これは私自身のことです。もうだいぶ前の話ですが、友人数人と箱根へ行きました。箱根は関所の跡が博物館になっており、そこに昔のいわゆる山駕篭が展示してありました。箱根越えをするとき乗るものです。山駕篭というのは、大名駕篭と違いますから、それは意外と小さいものでした。そこで一同の共通した感想は、「小さいなあ」、「これでは窮屈だなあ」というものでした。しかし、そこを通り過ぎてしばらくして、顔を見合わせて笑ってしまいました。みんなで誰からとなく気づいたことがあったからです。それは、全員が、駕篭を見たとき、何も考えずに乗る立場にたってしまって、だから小さいなあといってしまったことです。しみじみと互いを見回したところ、この顔ぶれのなかに、その当時生きていたとして、駕篭に乗る身分だと思われる者はひとりもいません。きっと担いでいたほうの連中ばかりです。いい世の中になったおかげで、こうしてのんきに見物などしていられるわけです。

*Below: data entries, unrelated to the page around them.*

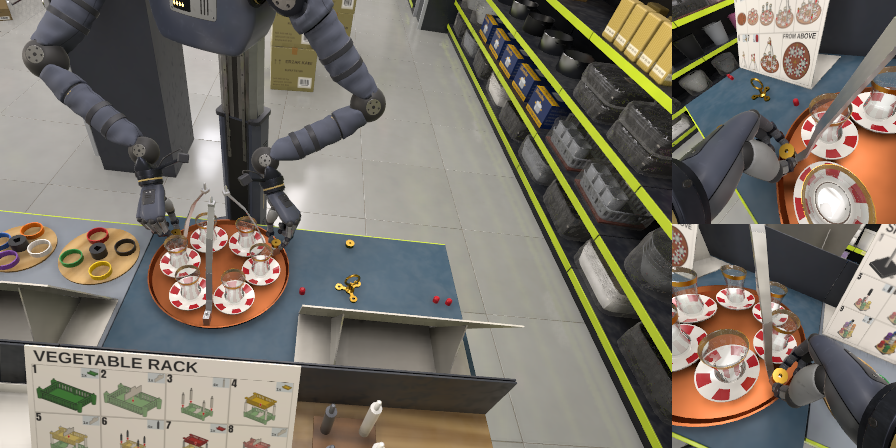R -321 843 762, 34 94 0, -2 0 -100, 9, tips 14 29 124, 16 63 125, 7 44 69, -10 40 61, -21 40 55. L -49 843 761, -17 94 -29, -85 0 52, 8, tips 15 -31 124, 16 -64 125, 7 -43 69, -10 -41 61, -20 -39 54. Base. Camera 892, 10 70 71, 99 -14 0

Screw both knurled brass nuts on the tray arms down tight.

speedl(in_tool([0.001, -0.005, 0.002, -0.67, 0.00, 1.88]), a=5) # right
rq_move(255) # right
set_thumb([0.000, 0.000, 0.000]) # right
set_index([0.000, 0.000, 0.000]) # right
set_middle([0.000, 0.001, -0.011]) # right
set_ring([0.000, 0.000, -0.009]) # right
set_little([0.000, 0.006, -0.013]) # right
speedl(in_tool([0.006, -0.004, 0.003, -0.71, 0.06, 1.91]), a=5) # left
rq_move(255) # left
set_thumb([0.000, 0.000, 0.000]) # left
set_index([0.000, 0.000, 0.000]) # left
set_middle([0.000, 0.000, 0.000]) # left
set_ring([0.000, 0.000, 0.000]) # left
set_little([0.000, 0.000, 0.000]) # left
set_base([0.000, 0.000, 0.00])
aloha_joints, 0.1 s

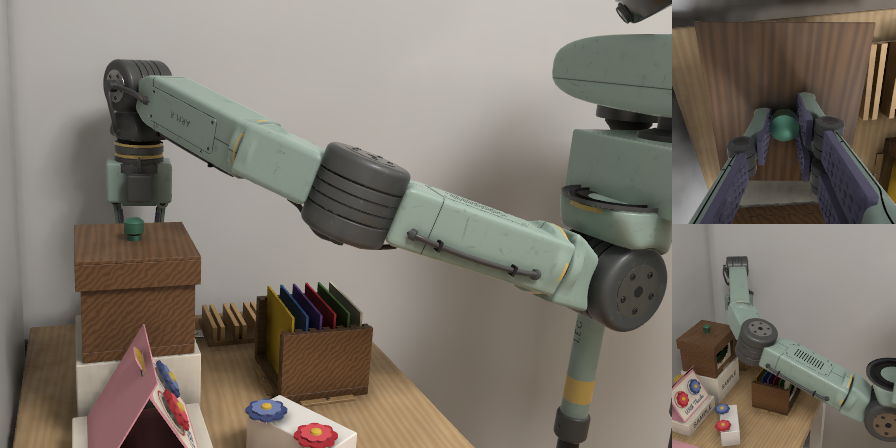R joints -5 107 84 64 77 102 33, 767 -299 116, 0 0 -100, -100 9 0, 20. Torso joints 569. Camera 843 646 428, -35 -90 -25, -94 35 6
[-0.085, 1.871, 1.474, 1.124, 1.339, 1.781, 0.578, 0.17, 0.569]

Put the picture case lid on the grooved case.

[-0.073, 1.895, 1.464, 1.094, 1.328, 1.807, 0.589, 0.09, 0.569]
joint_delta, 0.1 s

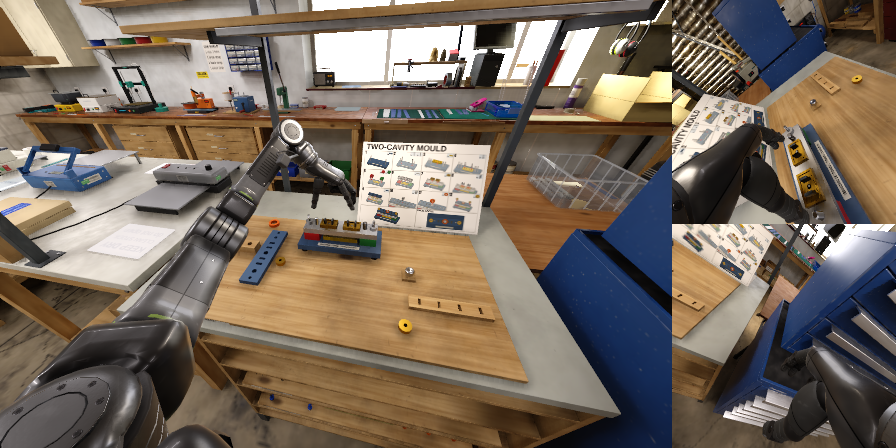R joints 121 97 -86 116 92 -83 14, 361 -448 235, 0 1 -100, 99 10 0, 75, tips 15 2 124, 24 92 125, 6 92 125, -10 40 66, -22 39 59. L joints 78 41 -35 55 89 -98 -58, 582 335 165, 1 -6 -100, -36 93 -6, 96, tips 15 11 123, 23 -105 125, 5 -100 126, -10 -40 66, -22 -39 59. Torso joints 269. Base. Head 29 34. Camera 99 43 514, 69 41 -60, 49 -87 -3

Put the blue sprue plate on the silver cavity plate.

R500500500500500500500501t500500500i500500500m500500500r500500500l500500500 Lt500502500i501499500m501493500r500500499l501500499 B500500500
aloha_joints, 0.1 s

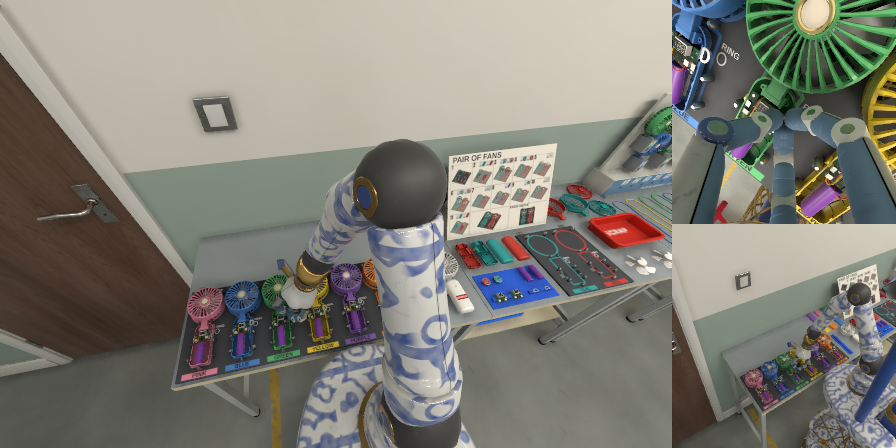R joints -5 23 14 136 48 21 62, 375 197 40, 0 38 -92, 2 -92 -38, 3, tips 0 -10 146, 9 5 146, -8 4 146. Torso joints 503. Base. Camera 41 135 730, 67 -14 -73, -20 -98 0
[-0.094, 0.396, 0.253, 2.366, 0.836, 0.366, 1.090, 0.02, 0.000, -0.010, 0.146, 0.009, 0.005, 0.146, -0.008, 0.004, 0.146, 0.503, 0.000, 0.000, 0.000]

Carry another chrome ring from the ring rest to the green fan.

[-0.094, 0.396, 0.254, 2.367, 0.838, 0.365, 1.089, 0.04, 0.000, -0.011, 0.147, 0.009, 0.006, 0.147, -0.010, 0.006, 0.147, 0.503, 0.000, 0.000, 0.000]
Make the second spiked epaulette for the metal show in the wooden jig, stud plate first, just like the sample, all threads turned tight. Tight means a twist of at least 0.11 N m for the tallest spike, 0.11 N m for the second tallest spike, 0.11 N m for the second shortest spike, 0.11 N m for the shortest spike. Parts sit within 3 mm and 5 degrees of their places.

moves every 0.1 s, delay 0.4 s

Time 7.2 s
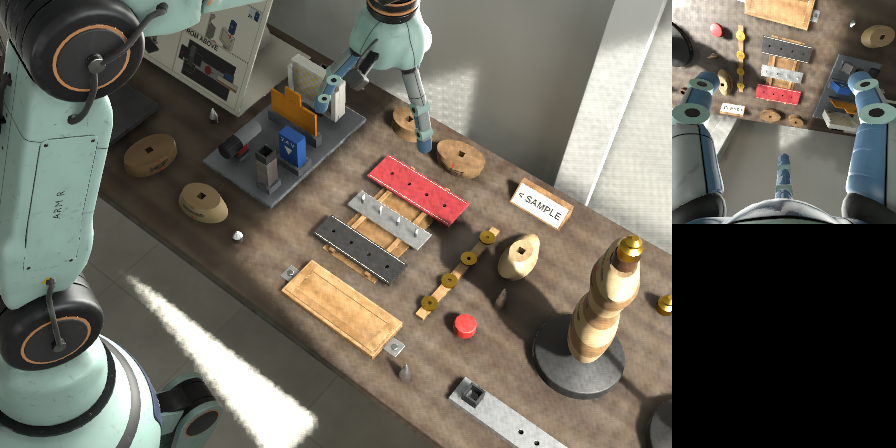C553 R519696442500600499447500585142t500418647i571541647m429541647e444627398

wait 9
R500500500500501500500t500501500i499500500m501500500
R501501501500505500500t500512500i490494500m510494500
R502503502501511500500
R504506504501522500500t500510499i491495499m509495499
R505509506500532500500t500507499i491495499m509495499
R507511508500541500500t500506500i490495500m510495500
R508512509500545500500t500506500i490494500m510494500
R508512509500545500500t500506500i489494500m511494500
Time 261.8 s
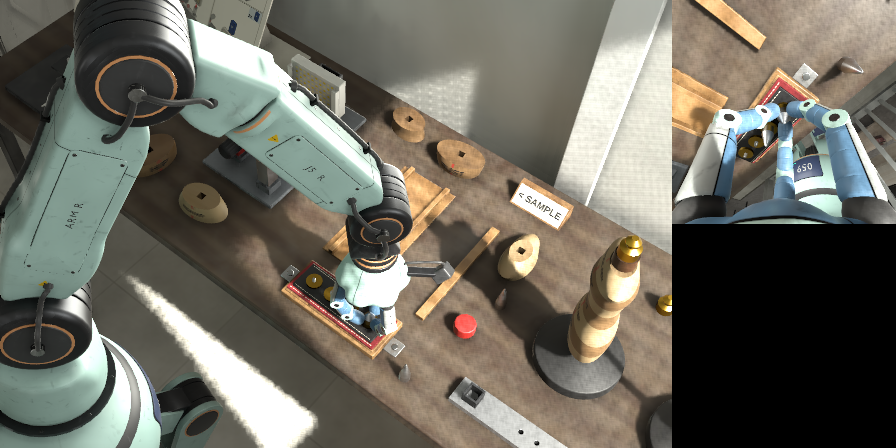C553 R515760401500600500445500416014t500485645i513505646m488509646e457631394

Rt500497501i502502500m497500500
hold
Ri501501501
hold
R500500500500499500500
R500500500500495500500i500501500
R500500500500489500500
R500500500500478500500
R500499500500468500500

駕篭を見ると乗るものと思います。しかし駕篭は担ぐものでもあります。また縄をない竹や木を組み合わせて作るものでもあります。人には先入観があり、それにとらわれますから、大多数は乗るものと思ってしまうのです。同じ駕篭も立場によっていろいろであることにはなかなか気づきません。
同じ駕篭でも乗る立場からみるのと、担ぐあるいは作る立場からみるのではすっかり違ったものになります。大切なのは、ものや事柄それ自体ではなく、ものや事柄に対する関わり合いです。そこを柔軟にしなければいけないということです。